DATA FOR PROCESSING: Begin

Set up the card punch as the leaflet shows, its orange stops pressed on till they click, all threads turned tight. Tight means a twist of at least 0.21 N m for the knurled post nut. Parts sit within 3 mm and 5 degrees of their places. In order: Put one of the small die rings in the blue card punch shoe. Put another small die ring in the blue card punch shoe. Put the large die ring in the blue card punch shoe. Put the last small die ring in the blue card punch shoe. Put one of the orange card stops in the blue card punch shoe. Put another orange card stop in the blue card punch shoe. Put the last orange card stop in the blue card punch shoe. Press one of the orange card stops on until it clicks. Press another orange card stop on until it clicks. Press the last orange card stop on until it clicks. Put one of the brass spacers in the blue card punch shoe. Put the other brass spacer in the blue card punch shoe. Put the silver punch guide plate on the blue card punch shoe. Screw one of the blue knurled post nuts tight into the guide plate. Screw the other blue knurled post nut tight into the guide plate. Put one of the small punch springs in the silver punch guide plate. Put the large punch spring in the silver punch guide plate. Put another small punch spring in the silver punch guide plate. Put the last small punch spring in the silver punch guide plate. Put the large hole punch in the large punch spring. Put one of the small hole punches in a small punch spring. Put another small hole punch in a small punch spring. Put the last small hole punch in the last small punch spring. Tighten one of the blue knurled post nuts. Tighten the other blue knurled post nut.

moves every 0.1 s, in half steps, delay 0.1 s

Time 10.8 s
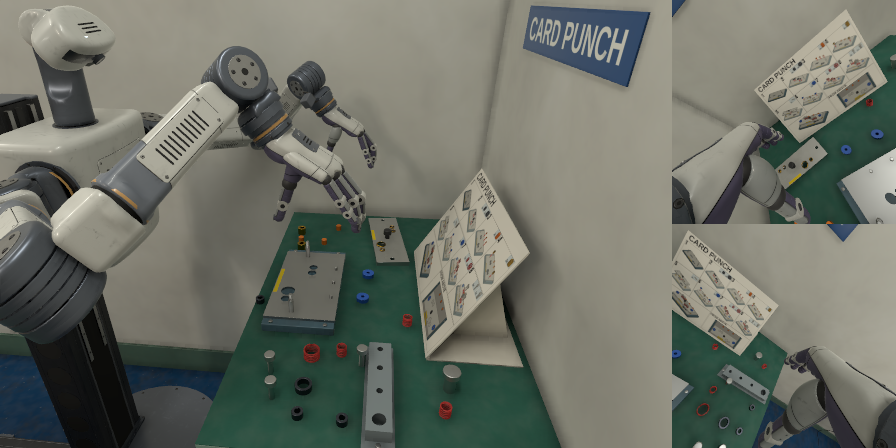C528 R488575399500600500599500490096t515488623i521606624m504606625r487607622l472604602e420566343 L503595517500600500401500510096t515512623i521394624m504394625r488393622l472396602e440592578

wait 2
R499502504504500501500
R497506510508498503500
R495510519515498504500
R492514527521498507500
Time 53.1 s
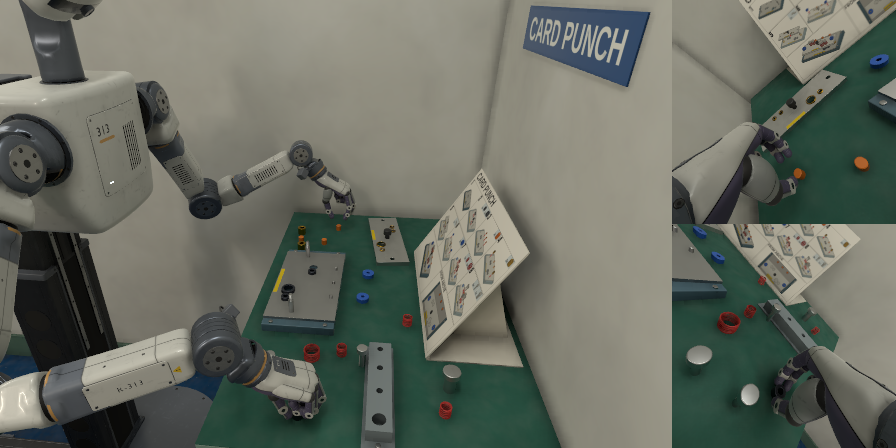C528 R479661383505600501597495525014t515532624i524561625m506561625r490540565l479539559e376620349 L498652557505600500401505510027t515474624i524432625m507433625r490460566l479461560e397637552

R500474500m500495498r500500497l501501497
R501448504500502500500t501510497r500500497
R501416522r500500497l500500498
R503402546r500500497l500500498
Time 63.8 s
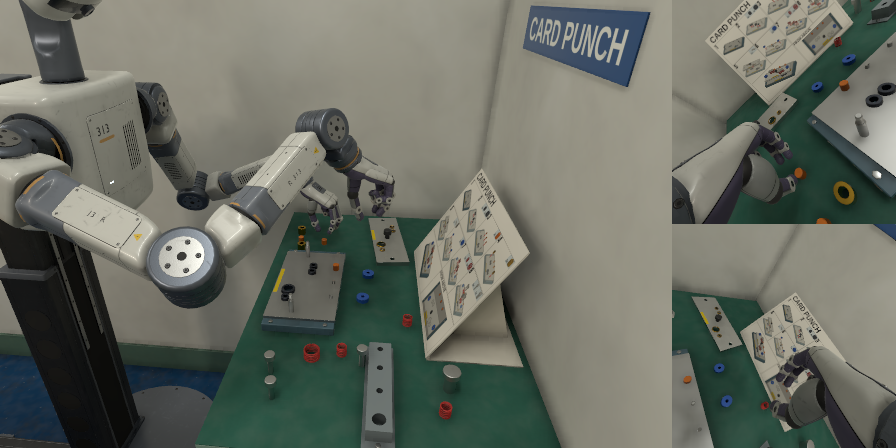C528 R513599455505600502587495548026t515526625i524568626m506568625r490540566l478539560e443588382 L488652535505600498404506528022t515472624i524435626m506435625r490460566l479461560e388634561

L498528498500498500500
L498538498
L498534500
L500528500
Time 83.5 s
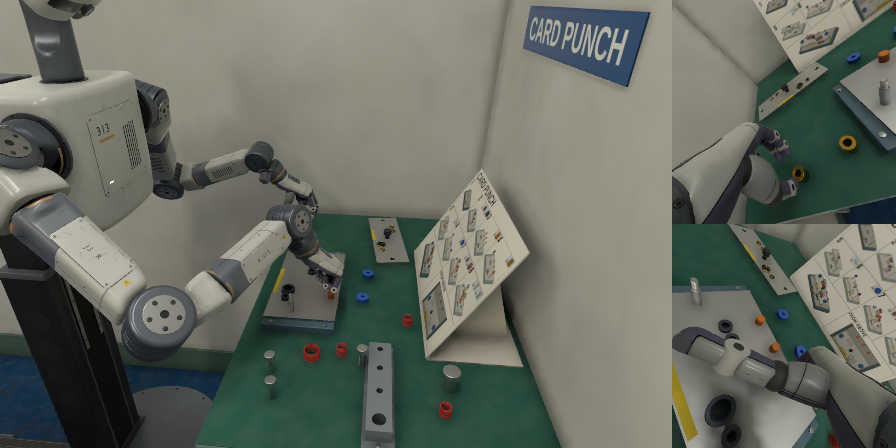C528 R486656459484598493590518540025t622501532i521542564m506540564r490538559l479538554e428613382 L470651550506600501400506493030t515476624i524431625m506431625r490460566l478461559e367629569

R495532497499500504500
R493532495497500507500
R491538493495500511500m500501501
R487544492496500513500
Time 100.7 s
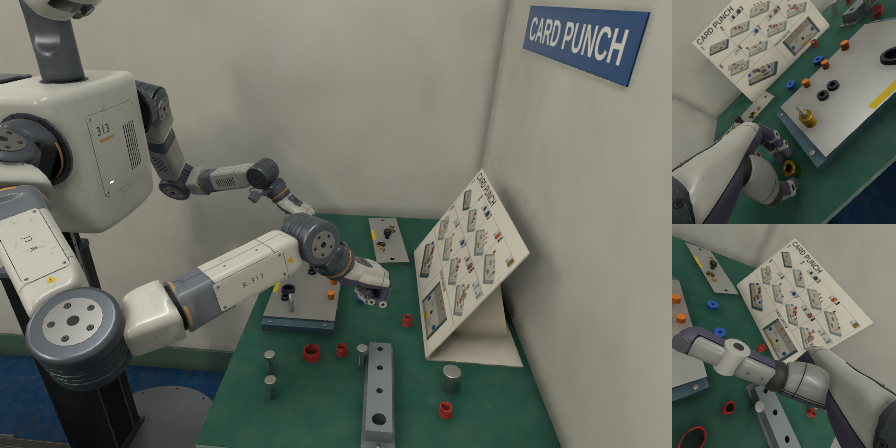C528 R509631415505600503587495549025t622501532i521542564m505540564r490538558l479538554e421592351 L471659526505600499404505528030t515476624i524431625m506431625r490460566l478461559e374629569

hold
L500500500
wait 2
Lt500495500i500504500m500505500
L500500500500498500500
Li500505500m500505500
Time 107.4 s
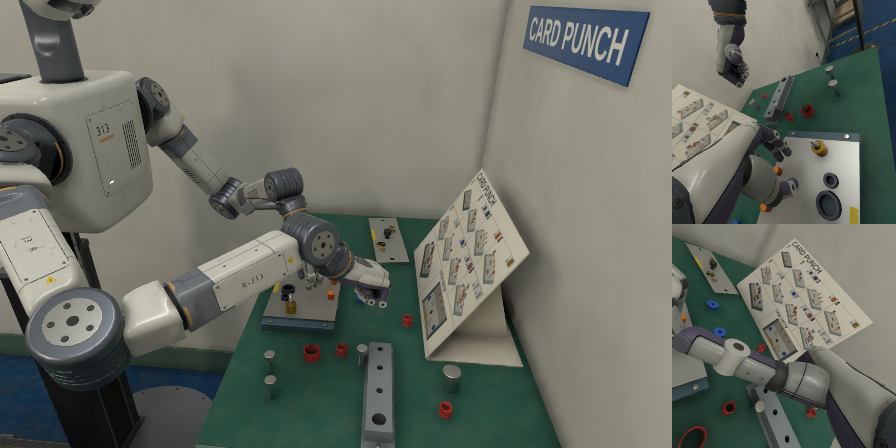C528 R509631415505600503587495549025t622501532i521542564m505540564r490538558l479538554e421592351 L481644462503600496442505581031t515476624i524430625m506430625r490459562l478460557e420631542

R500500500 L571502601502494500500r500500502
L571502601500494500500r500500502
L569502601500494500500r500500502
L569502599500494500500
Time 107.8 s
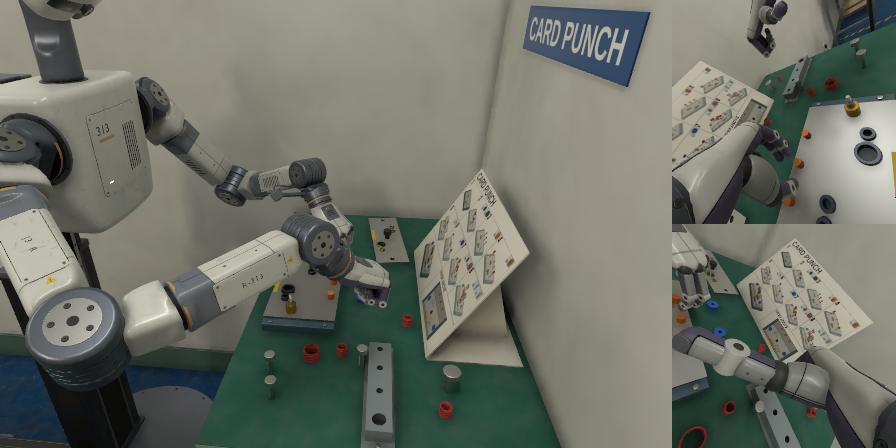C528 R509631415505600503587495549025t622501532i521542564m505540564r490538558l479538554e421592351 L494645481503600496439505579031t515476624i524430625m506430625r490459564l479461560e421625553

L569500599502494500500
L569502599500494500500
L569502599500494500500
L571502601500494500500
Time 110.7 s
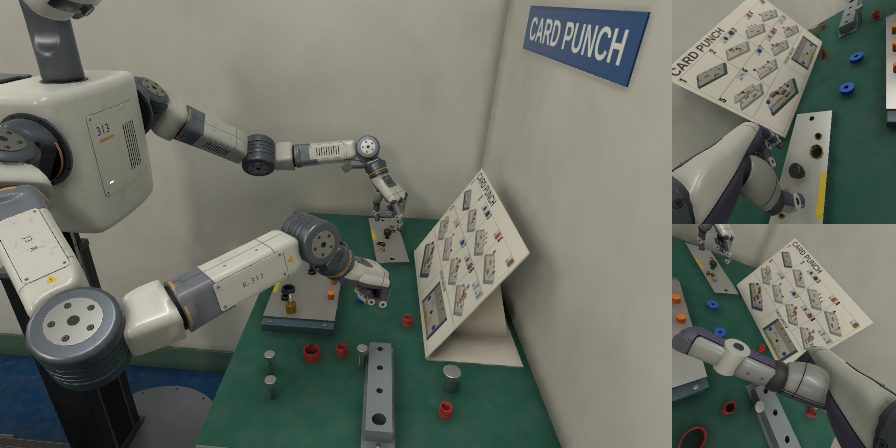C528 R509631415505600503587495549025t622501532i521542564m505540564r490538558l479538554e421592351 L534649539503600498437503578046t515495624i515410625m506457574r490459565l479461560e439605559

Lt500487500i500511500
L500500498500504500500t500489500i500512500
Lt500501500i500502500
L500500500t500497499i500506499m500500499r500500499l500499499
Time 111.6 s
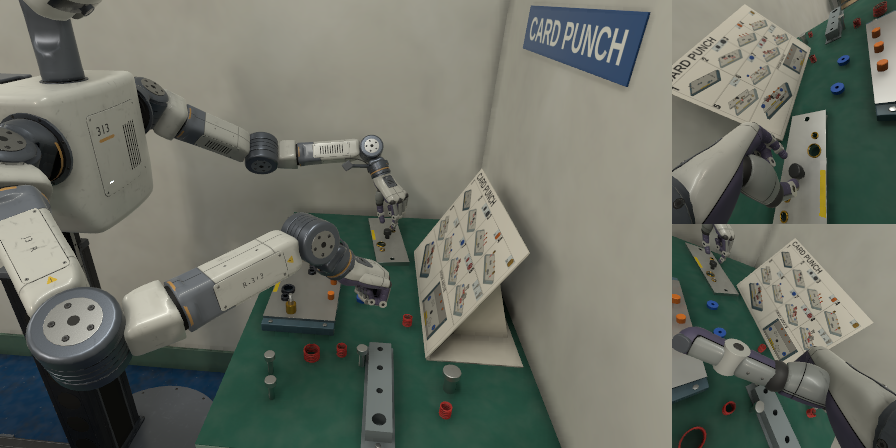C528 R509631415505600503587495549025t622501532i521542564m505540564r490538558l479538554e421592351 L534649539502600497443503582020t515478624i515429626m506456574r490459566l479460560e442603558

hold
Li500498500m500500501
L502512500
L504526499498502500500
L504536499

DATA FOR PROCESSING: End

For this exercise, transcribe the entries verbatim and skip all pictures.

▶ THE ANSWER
Set up the card punch as the leaflet shows, its orange stops pressed on till they click, all threads turned tight. Tight means a twist of at least 0.21 N m for the knurled post nut. Parts sit within 3 mm and 5 degrees of their places. In order: Put one of the small die rings in the blue card punch shoe. Put another small die ring in the blue card punch shoe. Put the large die ring in the blue card punch shoe. Put the last small die ring in the blue card punch shoe. Put one of the orange card stops in the blue card punch shoe. Put another orange card stop in the blue card punch shoe. Put the last orange card stop in the blue card punch shoe. Press one of the orange card stops on until it clicks. Press another orange card stop on until it clicks. Press the last orange card stop on until it clicks. Put one of the brass spacers in the blue card punch shoe. Put the other brass spacer in the blue card punch shoe. Put the silver punch guide plate on the blue card punch shoe. Screw one of the blue knurled post nuts tight into the guide plate. Screw the other blue knurled post nut tight into the guide plate. Put one of the small punch springs in the silver punch guide plate. Put the large punch spring in the silver punch guide plate. Put another small punch spring in the silver punch guide plate. Put the last small punch spring in the silver punch guide plate. Put the large hole punch in the large punch spring. Put one of the small hole punches in a small punch spring. Put another small hole punch in a small punch spring. Put the last small hole punch in the last small punch spring. Tighten one of the blue knurled post nuts. Tighten the other blue knurled post nut.

moves every 0.1 s, in half steps, delay 0.1 s

Time 10.8 s
C528 R488575399500600500599500490096t515488623i521606624m504606625r487607622l472604602e420566343 L503595517500600500401500510096t515512623i521394624m504394625r488393622l472396602e440592578

wait 2
R499502504504500501500
R497506510508498503500
R495510519515498504500
R492514527521498507500
Time 53.1 s
C528 R479661383505600501597495525014t515532624i524561625m506561625r490540565l479539559e376620349 L498652557505600500401505510027t515474624i524432625m507433625r490460566l479461560e397637552

R500474500m500495498r500500497l501501497
R501448504500502500500t501510497r500500497
R501416522r500500497l500500498
R503402546r500500497l500500498
Time 63.8 s
C528 R513599455505600502587495548026t515526625i524568626m506568625r490540566l478539560e443588382 L488652535505600498404506528022t515472624i524435626m506435625r490460566l479461560e388634561

L498528498500498500500
L498538498
L498534500
L500528500
Time 83.5 s
C528 R486656459484598493590518540025t622501532i521542564m506540564r490538559l479538554e428613382 L470651550506600501400506493030t515476624i524431625m506431625r490460566l478461559e367629569

R495532497499500504500
R493532495497500507500
R491538493495500511500m500501501
R487544492496500513500
Time 100.7 s
C528 R509631415505600503587495549025t622501532i521542564m505540564r490538558l479538554e421592351 L471659526505600499404505528030t515476624i524431625m506431625r490460566l478461559e374629569

hold
L500500500
wait 2
Lt500495500i500504500m500505500
L500500500500498500500
Li500505500m500505500
Time 107.4 s
C528 R509631415505600503587495549025t622501532i521542564m505540564r490538558l479538554e421592351 L481644462503600496442505581031t515476624i524430625m506430625r490459562l478460557e420631542

R500500500 L571502601502494500500r500500502
L571502601500494500500r500500502
L569502601500494500500r500500502
L569502599500494500500
Time 107.8 s
C528 R509631415505600503587495549025t622501532i521542564m505540564r490538558l479538554e421592351 L494645481503600496439505579031t515476624i524430625m506430625r490459564l479461560e421625553

L569500599502494500500
L569502599500494500500
L569502599500494500500
L571502601500494500500
Time 110.7 s
C528 R509631415505600503587495549025t622501532i521542564m505540564r490538558l479538554e421592351 L534649539503600498437503578046t515495624i515410625m506457574r490459565l479461560e439605559

Lt500487500i500511500
L500500498500504500500t500489500i500512500
Lt500501500i500502500
L500500500t500497499i500506499m500500499r500500499l500499499
Time 111.6 s
C528 R509631415505600503587495549025t622501532i521542564m505540564r490538558l479538554e421592351 L534649539502600497443503582020t515478624i515429626m506456574r490459566l479460560e442603558

hold
Li500498500m500500501
L502512500
L504526499498502500500
L504536499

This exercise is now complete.